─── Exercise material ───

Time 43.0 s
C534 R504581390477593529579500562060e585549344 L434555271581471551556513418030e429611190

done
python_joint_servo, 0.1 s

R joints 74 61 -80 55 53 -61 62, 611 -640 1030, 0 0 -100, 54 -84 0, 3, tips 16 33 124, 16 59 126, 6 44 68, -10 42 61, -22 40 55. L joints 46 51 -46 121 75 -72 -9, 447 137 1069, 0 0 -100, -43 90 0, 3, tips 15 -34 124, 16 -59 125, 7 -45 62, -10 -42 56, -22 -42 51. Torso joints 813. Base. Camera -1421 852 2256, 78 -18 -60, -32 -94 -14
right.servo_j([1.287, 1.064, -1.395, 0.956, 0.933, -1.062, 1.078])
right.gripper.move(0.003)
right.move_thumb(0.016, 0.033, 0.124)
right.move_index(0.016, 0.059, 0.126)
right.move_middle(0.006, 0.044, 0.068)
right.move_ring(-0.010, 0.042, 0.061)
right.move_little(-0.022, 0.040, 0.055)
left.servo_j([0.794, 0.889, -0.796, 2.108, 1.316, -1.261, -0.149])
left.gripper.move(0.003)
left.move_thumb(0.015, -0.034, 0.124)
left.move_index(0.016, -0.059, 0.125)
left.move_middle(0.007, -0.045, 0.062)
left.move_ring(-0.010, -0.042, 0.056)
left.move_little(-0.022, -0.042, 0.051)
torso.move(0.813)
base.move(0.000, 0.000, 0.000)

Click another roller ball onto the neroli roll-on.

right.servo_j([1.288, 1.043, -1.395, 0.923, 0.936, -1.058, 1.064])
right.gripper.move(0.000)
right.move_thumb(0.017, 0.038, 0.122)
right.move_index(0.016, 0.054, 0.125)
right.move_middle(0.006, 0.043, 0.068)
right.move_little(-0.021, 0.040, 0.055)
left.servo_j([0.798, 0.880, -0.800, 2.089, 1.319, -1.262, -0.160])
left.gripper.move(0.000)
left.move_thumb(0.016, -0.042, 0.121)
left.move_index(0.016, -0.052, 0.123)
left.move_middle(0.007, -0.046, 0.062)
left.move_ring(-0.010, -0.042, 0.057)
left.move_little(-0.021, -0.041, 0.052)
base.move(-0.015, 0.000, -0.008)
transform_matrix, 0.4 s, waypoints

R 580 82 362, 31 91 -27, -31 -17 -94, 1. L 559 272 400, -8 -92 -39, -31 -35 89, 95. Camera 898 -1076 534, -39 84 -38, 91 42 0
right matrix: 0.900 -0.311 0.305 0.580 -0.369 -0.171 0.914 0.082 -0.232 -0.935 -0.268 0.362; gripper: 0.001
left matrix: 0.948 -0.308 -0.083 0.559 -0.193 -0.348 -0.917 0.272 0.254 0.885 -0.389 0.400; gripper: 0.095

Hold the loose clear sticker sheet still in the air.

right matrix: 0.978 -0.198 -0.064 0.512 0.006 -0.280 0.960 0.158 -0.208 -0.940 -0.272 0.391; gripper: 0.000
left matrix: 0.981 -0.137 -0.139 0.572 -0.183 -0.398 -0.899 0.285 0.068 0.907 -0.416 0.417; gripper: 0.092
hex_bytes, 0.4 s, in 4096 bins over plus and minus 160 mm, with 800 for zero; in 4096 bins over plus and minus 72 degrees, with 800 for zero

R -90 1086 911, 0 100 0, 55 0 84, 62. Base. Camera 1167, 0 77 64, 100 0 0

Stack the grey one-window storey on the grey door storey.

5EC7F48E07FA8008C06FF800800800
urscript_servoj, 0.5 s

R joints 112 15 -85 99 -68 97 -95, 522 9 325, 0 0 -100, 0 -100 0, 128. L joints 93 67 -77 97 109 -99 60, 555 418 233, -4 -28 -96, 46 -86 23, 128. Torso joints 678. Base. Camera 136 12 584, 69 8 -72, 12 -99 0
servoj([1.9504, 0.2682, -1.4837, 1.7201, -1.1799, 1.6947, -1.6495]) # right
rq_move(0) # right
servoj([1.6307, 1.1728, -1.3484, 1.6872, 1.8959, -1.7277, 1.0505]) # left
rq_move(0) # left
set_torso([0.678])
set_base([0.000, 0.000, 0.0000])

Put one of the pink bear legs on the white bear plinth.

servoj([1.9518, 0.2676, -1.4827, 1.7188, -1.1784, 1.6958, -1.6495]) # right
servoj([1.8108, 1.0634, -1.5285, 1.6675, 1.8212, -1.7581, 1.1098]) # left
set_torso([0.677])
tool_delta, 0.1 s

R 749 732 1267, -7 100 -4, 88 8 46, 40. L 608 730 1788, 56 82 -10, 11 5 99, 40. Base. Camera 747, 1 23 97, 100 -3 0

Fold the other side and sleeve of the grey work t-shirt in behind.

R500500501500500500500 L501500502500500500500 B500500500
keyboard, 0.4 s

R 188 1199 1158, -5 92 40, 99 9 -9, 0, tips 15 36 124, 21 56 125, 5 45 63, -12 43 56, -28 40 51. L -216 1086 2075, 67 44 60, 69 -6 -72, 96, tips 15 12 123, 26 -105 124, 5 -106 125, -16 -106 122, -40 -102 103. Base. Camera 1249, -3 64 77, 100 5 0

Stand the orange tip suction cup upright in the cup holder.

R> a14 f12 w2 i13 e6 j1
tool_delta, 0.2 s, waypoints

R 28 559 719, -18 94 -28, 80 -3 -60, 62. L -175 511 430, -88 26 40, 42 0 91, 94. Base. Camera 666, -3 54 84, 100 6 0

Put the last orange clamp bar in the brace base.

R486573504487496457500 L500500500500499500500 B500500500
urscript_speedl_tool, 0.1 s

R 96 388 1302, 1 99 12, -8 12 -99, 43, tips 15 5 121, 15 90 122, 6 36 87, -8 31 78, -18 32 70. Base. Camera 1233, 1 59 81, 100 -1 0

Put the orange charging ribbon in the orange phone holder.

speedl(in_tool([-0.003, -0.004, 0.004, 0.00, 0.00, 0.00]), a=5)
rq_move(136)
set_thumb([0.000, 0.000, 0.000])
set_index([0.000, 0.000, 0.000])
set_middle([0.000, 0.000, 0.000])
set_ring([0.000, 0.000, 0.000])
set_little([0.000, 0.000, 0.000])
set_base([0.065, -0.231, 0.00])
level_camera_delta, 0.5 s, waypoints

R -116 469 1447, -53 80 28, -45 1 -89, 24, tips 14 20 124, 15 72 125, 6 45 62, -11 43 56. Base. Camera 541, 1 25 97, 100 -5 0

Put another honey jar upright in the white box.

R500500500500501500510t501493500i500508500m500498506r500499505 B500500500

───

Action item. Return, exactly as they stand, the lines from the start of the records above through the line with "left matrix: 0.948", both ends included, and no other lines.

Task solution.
Time 43.0 s
C534 R504581390477593529579500562060e585549344 L434555271581471551556513418030e429611190

done
python_joint_servo, 0.1 s

R joints 74 61 -80 55 53 -61 62, 611 -640 1030, 0 0 -100, 54 -84 0, 3, tips 16 33 124, 16 59 126, 6 44 68, -10 42 61, -22 40 55. L joints 46 51 -46 121 75 -72 -9, 447 137 1069, 0 0 -100, -43 90 0, 3, tips 15 -34 124, 16 -59 125, 7 -45 62, -10 -42 56, -22 -42 51. Torso joints 813. Base. Camera -1421 852 2256, 78 -18 -60, -32 -94 -14
right.servo_j([1.287, 1.064, -1.395, 0.956, 0.933, -1.062, 1.078])
right.gripper.move(0.003)
right.move_thumb(0.016, 0.033, 0.124)
right.move_index(0.016, 0.059, 0.126)
right.move_middle(0.006, 0.044, 0.068)
right.move_ring(-0.010, 0.042, 0.061)
right.move_little(-0.022, 0.040, 0.055)
left.servo_j([0.794, 0.889, -0.796, 2.108, 1.316, -1.261, -0.149])
left.gripper.move(0.003)
left.move_thumb(0.015, -0.034, 0.124)
left.move_index(0.016, -0.059, 0.125)
left.move_middle(0.007, -0.045, 0.062)
left.move_ring(-0.010, -0.042, 0.056)
left.move_little(-0.022, -0.042, 0.051)
torso.move(0.813)
base.move(0.000, 0.000, 0.000)

Click another roller ball onto the neroli roll-on.

right.servo_j([1.288, 1.043, -1.395, 0.923, 0.936, -1.058, 1.064])
right.gripper.move(0.000)
right.move_thumb(0.017, 0.038, 0.122)
right.move_index(0.016, 0.054, 0.125)
right.move_middle(0.006, 0.043, 0.068)
right.move_little(-0.021, 0.040, 0.055)
left.servo_j([0.798, 0.880, -0.800, 2.089, 1.319, -1.262, -0.160])
left.gripper.move(0.000)
left.move_thumb(0.016, -0.042, 0.121)
left.move_index(0.016, -0.052, 0.123)
left.move_middle(0.007, -0.046, 0.062)
left.move_ring(-0.010, -0.042, 0.057)
left.move_little(-0.021, -0.041, 0.052)
base.move(-0.015, 0.000, -0.008)
transform_matrix, 0.4 s, waypoints

R 580 82 362, 31 91 -27, -31 -17 -94, 1. L 559 272 400, -8 -92 -39, -31 -35 89, 95. Camera 898 -1076 534, -39 84 -38, 91 42 0
right matrix: 0.900 -0.311 0.305 0.580 -0.369 -0.171 0.914 0.082 -0.232 -0.935 -0.268 0.362; gripper: 0.001
left matrix: 0.948 -0.308 -0.083 0.559 -0.193 -0.348 -0.917 0.272 0.254 0.885 -0.389 0.400; gripper: 0.095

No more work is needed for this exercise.